Service Trip to Indian Reservation Results in Life Lessons

Published

Fifteen student members of Nebraska Wesleyan’s Global Service Learning organization traveled to Rosebud Indian Reservation during their recent winter break hoping to help its residents clean, sort, and organize a thrift store.

That task was accomplished. Perhaps their bigger accomplishment was the life lessons they brought back to Lincoln.

“We got in return much more than we gave,” said senior Erin Kinberg.

The group spent one week on the Indian reservation located in south central South Dakota, just across the Nebraska state line.

They purposely planned a winter break close to home not knowing the experience would be so foreign.

The students saw poverty firsthand — 97 percent of the reservation lives below the poverty line. The average lifespan of their residents is 51 years and the high school dropout rate is 70 percent.

They witnessed problems with alcoholism and homelessness, and heard stories of astounding suicide rates — some of the highest in the country.

They watched residents pay $1 to eat one of their only warm meals of the day at a local welcome center and shop for used clothes. They talked to a local woman concerned the high school prom would be cancelled because the high school girls did not have access to nice dresses.

“We have huge problems but we’re strong capable people who need a little help,” one elderly woman told the group.

The social problems were troubling but NWU students found hope.

“They are not all drunk and desolate,” said Kelli Wood, service learning and global service learning coordinator who along with two professors accompanied students on the service trip. “Within themselves they are trying to make a difference.”

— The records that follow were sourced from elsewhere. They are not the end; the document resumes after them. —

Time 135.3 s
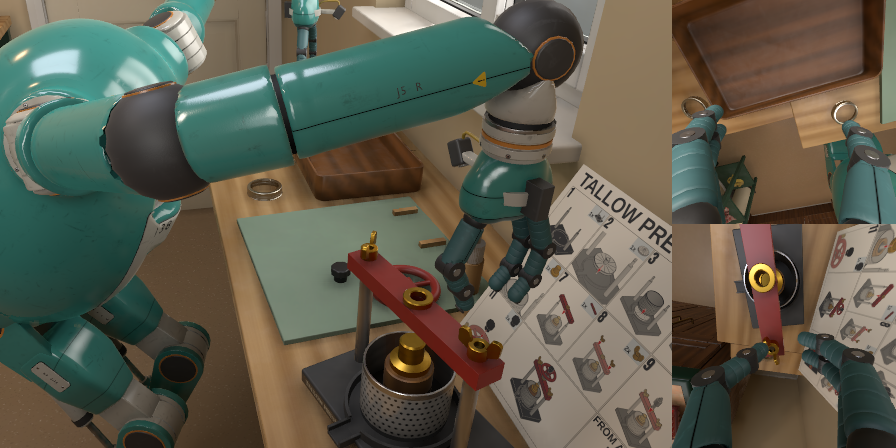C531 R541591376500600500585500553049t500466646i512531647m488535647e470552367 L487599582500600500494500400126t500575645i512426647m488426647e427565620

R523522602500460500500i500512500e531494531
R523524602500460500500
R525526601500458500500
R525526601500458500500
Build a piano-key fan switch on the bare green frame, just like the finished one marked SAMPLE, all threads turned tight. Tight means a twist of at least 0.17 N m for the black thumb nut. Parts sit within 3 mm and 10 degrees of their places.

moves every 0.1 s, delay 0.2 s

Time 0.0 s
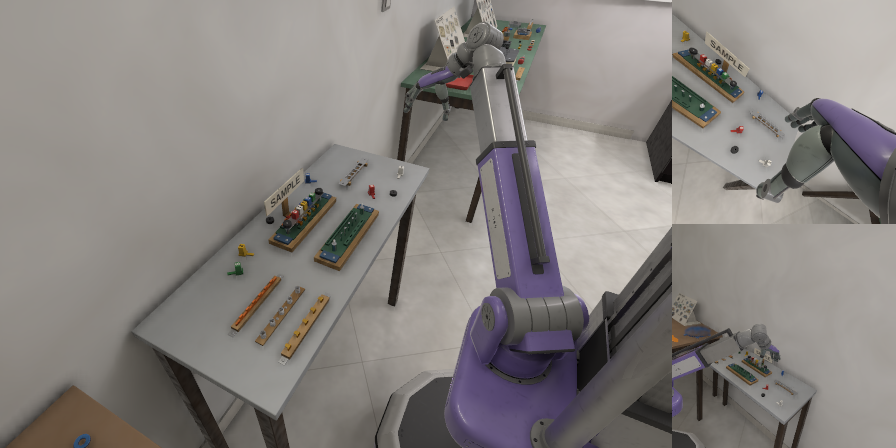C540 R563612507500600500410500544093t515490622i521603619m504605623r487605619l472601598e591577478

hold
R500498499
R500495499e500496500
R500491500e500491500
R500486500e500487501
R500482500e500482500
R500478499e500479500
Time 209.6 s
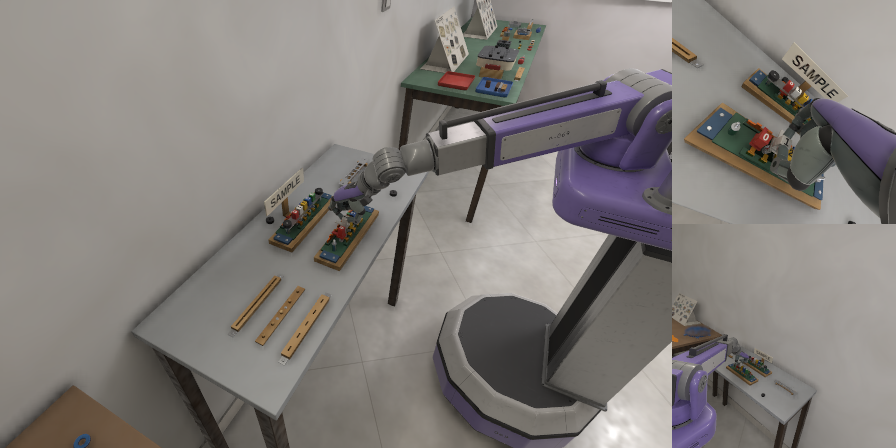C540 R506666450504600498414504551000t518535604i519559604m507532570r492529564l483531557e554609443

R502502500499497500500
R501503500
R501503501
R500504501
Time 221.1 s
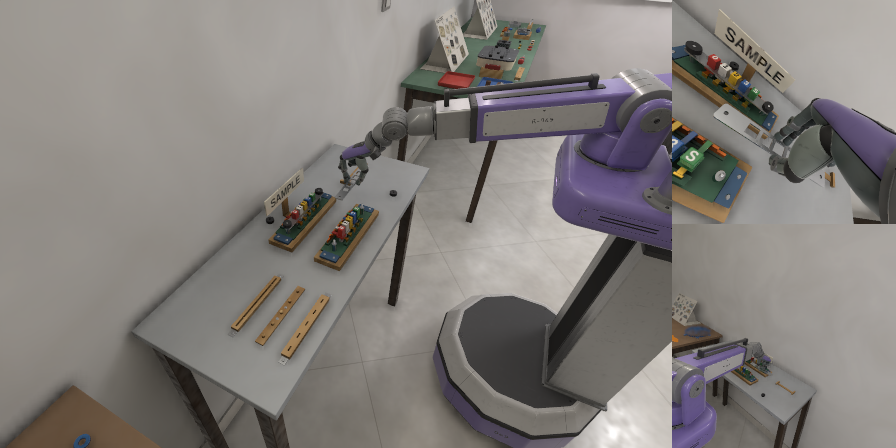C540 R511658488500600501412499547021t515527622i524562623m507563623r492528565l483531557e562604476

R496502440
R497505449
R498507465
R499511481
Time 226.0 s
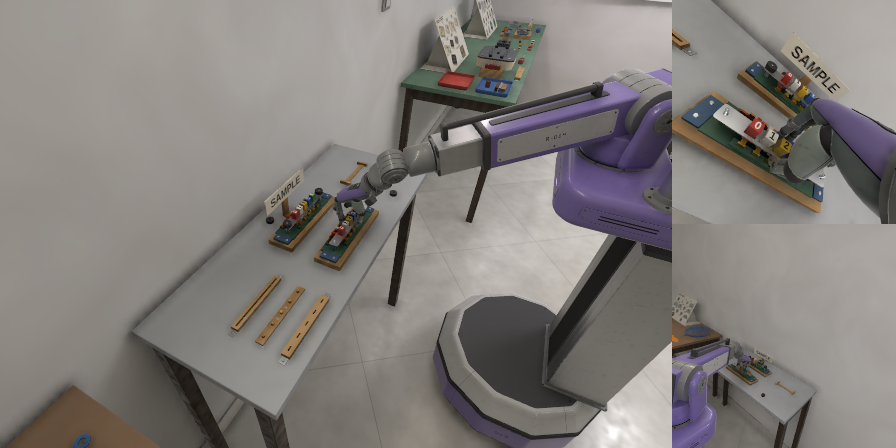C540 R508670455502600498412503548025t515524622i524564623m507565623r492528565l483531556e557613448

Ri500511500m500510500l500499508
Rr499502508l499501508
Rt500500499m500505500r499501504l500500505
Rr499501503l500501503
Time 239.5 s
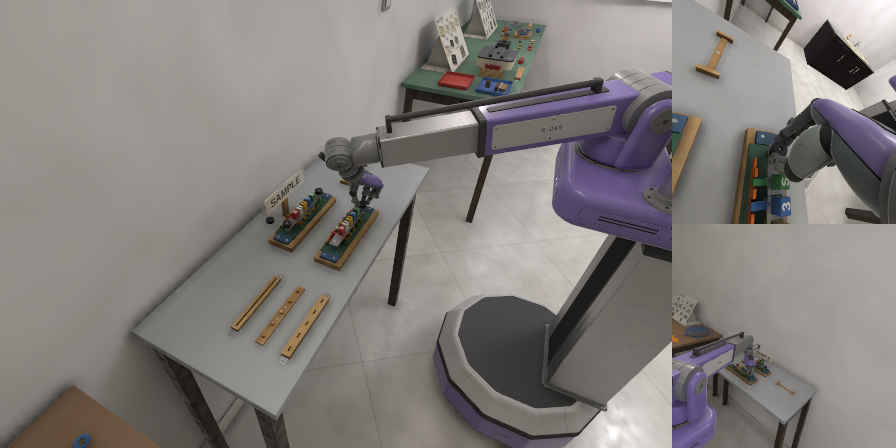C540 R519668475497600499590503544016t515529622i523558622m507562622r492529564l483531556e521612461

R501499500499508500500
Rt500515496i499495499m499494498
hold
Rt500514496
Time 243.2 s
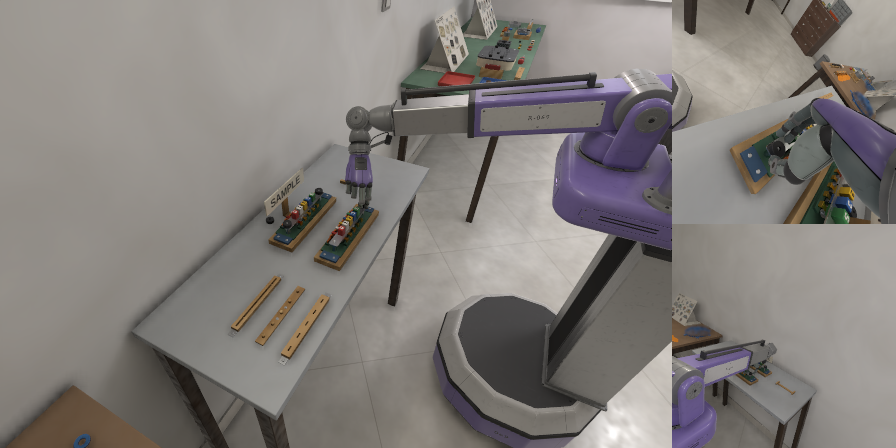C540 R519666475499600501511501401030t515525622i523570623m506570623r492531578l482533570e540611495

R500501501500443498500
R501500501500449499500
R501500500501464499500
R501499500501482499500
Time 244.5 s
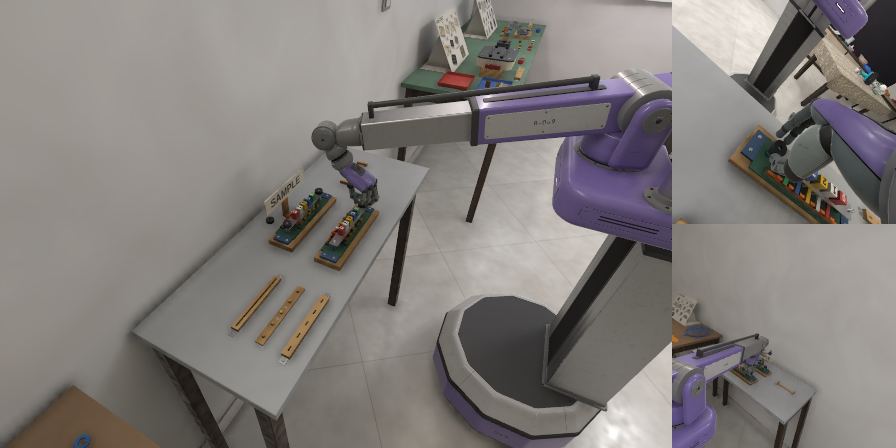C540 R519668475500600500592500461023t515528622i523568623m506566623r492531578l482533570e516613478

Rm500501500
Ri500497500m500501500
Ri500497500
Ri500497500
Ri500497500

The group met several local heroes who are working with high school students, hosting camps and trying to make that difference.

“The Lakota people love to talk and tell stories,” said Kinberg. “They taught us about life…about the importance of taking the time to listen, live life in the present, to forgive.”

“They shared with us how everything is connected and how we are all a part of God’s earth,” Kinberg continued.

When the students left Rosebud, they said they felt grateful for the experience. And upon their return to Lincoln, they asked their fellow students and faculty and members of the community for clothing donations to give to the Rosebud Indian Reservation.

That call resulted in 115 bags of clothes, 157 pairs of shoes, 300 pairs of pants, 131 prom dresses and eight sleeping bags that will help a few more homeless people avoid frostbite.

“The prom will go on,” said Kinberg.